Texts and my mother-in-law: 10 I received last week

Last updated: 10/02/2016 13:01 by MumAtWork to MumAtWork's Blog
Filed under: MummyBloggers

Let me preface this blog post by saying that my mother-in-law is a much-loved and hugely respected member of our family.

Not only did she accept me like one of her own when I first starting dating her son, after getting engaged she was the first person after my own mum who I wanted to tell.

And while I respect her in innumerable ways and felt genuine delight when I learned she'd be moving a stone's throw from ours, there are times when I find myself laughing helplessly at her.

An incredibly practical, intelligent and level-headed woman, it seems all that disappears the moment she lays hands on her mobile phone.

I have lost count of the number of the number of messages and phone calls I have recieved from her which warrant hours of interpretation before receiving a second text clarifying her first.

Here are just ten (yes, just ten) I have gotten off her in the last seven days.

1. “Breasts in the oven.”

Follow up: “Chicken.

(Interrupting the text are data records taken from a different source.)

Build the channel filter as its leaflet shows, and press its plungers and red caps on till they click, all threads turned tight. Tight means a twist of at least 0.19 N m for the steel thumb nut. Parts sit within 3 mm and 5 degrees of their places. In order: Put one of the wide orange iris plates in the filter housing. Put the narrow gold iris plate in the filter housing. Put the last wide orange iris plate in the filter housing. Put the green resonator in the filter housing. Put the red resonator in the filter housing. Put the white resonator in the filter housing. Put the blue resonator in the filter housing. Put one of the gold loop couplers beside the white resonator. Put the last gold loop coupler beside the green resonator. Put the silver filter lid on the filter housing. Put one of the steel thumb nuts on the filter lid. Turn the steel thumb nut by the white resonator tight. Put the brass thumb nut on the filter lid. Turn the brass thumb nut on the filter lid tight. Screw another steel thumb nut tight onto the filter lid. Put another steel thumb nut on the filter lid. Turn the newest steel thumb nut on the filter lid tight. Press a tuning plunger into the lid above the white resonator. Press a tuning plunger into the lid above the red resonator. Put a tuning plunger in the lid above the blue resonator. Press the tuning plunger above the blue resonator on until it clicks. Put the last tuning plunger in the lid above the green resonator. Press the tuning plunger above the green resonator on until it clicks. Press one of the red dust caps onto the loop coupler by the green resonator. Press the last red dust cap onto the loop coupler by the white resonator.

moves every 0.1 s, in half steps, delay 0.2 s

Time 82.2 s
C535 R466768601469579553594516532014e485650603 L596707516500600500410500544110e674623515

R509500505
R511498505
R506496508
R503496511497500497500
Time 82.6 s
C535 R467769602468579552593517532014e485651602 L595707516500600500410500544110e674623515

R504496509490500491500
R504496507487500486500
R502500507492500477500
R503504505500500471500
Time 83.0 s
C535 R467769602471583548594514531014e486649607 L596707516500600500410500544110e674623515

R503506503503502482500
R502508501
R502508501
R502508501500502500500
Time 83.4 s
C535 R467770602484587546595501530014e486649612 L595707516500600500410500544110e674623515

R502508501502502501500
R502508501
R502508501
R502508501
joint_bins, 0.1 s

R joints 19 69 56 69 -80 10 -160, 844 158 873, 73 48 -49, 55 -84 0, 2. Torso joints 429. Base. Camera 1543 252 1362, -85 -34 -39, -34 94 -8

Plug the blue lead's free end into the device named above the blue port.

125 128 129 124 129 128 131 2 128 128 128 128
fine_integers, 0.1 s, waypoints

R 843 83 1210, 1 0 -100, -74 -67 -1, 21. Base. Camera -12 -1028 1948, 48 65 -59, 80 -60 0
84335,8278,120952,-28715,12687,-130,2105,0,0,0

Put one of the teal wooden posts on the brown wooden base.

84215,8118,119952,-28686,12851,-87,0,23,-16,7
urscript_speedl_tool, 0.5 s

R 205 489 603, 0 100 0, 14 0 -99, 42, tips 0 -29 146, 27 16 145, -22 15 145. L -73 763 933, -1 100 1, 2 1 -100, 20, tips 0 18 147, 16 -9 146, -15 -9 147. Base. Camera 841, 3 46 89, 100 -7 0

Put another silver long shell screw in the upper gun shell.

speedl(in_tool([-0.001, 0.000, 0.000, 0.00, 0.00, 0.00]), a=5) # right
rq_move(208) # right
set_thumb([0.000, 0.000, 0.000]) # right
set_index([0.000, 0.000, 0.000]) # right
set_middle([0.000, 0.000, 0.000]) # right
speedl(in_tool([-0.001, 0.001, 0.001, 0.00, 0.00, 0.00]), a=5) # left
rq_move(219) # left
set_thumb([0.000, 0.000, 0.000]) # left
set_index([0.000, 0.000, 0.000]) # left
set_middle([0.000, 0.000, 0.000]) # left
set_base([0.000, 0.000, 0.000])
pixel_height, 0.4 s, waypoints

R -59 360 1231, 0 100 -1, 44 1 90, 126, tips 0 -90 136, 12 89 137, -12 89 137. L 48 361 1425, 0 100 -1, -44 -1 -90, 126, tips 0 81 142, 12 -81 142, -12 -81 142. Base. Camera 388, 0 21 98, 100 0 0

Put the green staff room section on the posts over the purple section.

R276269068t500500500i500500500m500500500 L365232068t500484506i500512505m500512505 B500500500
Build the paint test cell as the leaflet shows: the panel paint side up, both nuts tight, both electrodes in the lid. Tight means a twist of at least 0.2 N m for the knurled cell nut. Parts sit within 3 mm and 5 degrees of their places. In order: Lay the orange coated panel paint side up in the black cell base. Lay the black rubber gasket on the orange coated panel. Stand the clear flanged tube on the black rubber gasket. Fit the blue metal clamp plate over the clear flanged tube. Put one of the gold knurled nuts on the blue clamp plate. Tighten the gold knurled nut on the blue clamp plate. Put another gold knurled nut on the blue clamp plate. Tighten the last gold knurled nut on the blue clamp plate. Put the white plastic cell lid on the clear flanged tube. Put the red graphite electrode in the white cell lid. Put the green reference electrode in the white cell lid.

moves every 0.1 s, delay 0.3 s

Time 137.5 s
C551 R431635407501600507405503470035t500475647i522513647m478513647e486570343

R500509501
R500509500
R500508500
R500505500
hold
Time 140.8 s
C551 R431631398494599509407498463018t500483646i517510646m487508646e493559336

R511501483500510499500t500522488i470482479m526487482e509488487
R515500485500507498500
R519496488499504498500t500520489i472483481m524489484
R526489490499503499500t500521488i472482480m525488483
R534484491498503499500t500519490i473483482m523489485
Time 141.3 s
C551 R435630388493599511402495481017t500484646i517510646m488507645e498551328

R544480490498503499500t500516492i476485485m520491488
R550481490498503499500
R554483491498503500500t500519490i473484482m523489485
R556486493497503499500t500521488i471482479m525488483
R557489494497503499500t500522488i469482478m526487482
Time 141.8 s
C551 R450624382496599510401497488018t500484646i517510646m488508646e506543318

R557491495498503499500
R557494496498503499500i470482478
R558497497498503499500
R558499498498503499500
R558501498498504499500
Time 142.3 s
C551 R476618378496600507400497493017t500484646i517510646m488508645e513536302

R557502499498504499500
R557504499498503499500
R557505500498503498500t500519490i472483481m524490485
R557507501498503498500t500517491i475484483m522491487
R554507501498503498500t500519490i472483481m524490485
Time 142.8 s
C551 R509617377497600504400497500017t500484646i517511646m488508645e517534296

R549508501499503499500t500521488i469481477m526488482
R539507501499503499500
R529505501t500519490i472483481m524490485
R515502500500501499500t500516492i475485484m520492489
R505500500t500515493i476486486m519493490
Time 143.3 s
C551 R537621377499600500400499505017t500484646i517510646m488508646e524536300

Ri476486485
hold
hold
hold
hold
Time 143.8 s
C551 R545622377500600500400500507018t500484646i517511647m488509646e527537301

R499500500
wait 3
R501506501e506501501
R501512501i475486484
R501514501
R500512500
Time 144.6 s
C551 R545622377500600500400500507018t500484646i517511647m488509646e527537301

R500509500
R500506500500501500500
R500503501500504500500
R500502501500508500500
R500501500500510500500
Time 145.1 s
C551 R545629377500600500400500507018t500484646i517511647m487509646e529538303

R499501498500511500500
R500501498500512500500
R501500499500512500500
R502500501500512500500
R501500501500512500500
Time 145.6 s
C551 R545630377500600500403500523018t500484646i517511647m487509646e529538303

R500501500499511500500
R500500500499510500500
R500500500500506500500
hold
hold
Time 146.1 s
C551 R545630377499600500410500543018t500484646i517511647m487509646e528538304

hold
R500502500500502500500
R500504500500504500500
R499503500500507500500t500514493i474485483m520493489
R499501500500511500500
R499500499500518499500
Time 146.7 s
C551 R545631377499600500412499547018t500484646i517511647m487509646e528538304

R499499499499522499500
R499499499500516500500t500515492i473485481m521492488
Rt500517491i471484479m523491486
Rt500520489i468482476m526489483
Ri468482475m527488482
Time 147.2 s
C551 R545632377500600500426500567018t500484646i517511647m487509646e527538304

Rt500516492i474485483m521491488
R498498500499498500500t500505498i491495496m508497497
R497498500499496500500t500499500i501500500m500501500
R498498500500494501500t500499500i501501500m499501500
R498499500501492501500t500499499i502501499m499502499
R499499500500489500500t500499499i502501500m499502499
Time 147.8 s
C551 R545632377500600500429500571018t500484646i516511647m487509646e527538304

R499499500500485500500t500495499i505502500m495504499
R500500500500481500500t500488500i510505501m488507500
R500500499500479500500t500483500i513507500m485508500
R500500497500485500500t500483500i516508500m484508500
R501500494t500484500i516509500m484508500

CHICKEN!”



2. “I thought LOL was lots of love”

Follow up: “I wrote LOL at the end of the text I sent Essie about her late husband.”



3. “You won't believe who died.”

Follow-up “God forgive me, it's not a game.”



4. “What is F.I.S.H”

“Wait, I know now. Your son needs his mouth washing out.”



5. “Will we go for lattes on Sunday with the little one?”

Follow-up: “Wait, do I like lattes?”



6. “Can't tonight. Piles everywhere.”

Follow-up: “Delete that. I forgot to write 'of laundry'”



7. “Don't mind him. I always thought you had a lovely bum.”

Follow-up: “Is that what a girl crush is all about?”



8. “Turn it down when it starts boiling, but don't forget the lid.”

Follow-up: “Sorry, that was meant to go in the notes section of this yoke.”



9. “Can't return floral curtains, will you take them for your front room?”

Follow-up: “They're bloody awful-looking, but please.”



10. “What's weather like there?”

Follow-up: “Sometimes, I think you might have better luck over the road.”